Fixed Income In Focus: 2025 Mid-Year Recap

This year, so far, the world has been riddled with geopolitical news, resonating in widespread unrest, yet seemingly yielding less impact on financial markets. Let’s step back and examine the market influences and their consequential market outcomes as we transition into the second half of the year.

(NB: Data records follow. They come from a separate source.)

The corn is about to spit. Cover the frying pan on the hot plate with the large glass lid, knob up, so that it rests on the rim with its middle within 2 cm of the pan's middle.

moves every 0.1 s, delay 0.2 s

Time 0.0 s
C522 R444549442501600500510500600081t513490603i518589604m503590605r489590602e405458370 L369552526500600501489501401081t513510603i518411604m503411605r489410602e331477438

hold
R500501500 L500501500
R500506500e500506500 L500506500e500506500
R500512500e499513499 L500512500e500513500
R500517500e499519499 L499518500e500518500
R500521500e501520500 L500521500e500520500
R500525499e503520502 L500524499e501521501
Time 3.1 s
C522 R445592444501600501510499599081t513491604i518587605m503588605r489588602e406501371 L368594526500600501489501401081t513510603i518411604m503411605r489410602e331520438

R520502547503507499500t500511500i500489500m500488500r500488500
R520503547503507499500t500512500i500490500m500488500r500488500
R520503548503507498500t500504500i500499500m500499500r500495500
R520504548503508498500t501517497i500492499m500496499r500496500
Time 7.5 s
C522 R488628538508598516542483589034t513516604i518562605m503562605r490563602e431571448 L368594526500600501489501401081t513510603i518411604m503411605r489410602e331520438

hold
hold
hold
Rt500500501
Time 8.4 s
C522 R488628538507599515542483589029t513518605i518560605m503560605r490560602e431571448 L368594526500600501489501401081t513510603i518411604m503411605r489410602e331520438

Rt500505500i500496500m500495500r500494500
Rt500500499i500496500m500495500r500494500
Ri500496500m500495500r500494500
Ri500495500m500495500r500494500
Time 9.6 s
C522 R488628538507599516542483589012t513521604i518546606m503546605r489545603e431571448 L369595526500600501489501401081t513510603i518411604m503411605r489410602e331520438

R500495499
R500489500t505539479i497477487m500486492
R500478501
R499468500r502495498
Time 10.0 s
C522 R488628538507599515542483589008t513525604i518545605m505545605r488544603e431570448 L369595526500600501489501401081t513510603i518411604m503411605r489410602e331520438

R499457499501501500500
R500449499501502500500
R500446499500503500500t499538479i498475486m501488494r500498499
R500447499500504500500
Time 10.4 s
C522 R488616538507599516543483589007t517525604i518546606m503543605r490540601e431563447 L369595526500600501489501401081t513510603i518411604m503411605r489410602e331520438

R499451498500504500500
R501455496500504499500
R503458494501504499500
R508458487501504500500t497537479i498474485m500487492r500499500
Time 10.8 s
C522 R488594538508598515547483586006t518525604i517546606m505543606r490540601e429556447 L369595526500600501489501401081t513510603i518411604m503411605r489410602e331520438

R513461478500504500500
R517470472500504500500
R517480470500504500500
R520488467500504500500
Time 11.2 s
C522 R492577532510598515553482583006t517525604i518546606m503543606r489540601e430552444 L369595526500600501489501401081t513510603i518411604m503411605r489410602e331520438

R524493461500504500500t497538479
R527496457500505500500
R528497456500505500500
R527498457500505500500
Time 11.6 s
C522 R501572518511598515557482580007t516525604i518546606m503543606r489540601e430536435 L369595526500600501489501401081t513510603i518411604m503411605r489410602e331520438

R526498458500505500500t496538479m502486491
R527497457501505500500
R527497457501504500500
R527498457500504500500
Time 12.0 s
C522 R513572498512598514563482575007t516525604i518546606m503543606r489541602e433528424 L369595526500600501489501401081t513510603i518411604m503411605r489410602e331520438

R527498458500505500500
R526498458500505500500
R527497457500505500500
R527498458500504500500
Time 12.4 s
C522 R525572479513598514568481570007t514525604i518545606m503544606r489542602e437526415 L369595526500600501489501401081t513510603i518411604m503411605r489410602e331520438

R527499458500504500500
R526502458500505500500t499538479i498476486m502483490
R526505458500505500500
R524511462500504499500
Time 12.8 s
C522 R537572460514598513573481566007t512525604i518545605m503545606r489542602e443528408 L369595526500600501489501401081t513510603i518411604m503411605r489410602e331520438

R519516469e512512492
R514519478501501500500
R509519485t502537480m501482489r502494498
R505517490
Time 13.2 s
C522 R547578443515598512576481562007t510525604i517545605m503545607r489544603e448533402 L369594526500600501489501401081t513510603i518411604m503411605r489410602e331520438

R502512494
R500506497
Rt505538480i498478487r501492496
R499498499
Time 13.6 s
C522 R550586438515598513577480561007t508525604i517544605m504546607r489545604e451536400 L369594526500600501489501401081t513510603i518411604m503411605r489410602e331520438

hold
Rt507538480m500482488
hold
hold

Among the global conflicts are the Gaza war between Hamas and Israel, along with the dispute between Iran and Israel, and the Ukraine and Russia war. The U.S. has not only attempted to negotiate peace on all of these fronts but has supplied military aid and even carried out an isolated bombing of Iran’s nuclear facilities. Ordinarily, that might spook the financial markets and even create a flight to quality. However, the fixed income market has shown strength and resilience in the face of these global conflicts.

Treas Yield Curve graph

Treasury rates are within 50 basis points of where they started the year and, on most maturity points, even closer. Short and intermediate maturity yields are lower year-to-date while the long end of the curve is slightly higher. The FOMC has been torn between preventing a resurgence of inflation and the potential for consumer confidence to wane, which could push the U.S. towards a recession. So far, neither has unfolded, as inflation data has been static, the employment picture remains strong, and the U.S. consumer has remained resilient.

Inflation has still not met the Fed’s target of 2%, yet it has remained in check without showing signs of returning to June 2022 levels, when CPI YoY peaked at 9.1%. GDP data has tailed off but still reflects a growing economy. Employment data has remained solid, and it is theorized that as long as the US consumer is employed, they tend to spend money.

Core inflation graph

High-quality taxable bond spreads (the difference between Treasury and corporate yields) are essentially unchanged since the start of 2025. While 10-Year BBB-rated and A-rated corporate spreads are within 4 basis points of where they started, there have been pockets of volatility along the way. By early April, spreads had widened by 35 to 40 basis points and have gradually come back in since the peak to essentially end up where they started, to the 80 to 105 basis point range. High-yield corporate spreads at 10-years have declined by about 20 basis points to ~270 basis points after peaking at around 450 basis points in early April. Despite slightly lower benchmark yields and tighter spreads, investment-grade corporate yields remain at some of their most attractive yields of the past 15+ years.